Crows target residents of leafy south London street

Crows target residents of leafy south London street

Ajax Murrell was walking along her road one morning when she heard a strange rustling in the trees above her.

Stopping to see what the commotion was about she spotted a crow glowering down at her as it hopped among the branches.

The next thing she knew, she was running and screaming, pursued by the bird under a barrage of pecks and clawing.

“I was pretty shocked by it,” said Murrell, 19, a barista, who was left with a bloodied scalp and deep scratches on her hands.

“Ever since then I’ve been wary of walking on the side of the road beneath the trees. I’ve been keeping my eye out for it. If it tries to come for me again I would have no qualms about throwing a punch at it.”

On this tree-lined, suburban street in Dulwich, south London, Murrell is not the only one to have fallen prey to the murder of crows that roost here.

Ajax Murrell suffered cuts and scratches after being set upon by a crow


Over the past few months, there have been regular attacks on Townley Road, with victims including schoolchildren, cyclists and young mothers.

Bridget Furst, chairwoman of the Dulwich Residents’ Association, said that she saw a woman with a pushchair fleeing from a crow as it repeatedly dive-bombed her. Residents are now considering going out with umbrellas to protect themselves from any would-be attackers, she said.

The crow family is a large one and comprises 133 species including ravens, rooks and magpies. Mated pairs share territories with their grown children, and older offspring help their parents to raise each season’s new brood of young birds.

Mark Avery, former conservation director of the RSPB, said attacks on humans were highly unusual among crows and suggested that it may be the work of a single aberrant bird.

“Crows are quite intelligent and are normally quite scared of humans,” he said. “Sometimes birds will dive people if they have young nearby, and now is the right time of year for that. But even so, it’s very unusual.” Two months ago, the crows were in a state of agitation, screaming and circling the sky, after one of their number had fallen from its nest into the road and was hit by a car. At that moment, a cyclist happened to pass by and was subsequently chased and pecked at.

Tom Ball opted for an umbrella to shield him from potential attack

Tom Ball opted for an umbrella to shield him from potential attack


Louella Round, 77, a resident, said that she remembered a similar spate of crow attacks from her childhood in Greece, the cause of which had been the death of a baby bird. “When the young falls from the nest, the family then seeks to protect it. It seems to me that that is what has happened here,” she said.

“If you were to choose one animal to double-cross, it would be wisest not to choose a crow,” the writer Katherine Rundell warns in her book The Golden Mole and other Living Treasure. “They are clever and wise enough to hold grudges against us.”

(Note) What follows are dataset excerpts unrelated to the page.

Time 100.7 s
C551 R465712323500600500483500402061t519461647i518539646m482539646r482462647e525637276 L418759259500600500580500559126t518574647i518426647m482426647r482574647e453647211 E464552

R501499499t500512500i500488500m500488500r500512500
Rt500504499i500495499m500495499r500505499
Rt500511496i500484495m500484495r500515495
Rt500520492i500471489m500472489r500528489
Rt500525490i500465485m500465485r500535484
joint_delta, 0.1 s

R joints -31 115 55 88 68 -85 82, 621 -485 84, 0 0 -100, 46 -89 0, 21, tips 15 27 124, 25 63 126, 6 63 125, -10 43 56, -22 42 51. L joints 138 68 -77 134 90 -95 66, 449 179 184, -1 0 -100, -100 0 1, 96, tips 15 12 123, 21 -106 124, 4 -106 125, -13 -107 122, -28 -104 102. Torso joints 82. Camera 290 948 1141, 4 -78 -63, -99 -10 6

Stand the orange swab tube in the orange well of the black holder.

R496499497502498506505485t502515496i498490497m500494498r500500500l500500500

Twenty years ago, students at the University of Washington carried out an experiment in which they dressed in masks before capturing and caging and later releasing the crows that lived in the trees on campus.

Thereafter, the crows would ignore the students when they walked past without masks, but would angrily assail them when they were wearing them.

The study found that long after the original group of captured birds had died, their descendants berated the mask-wearing researchers.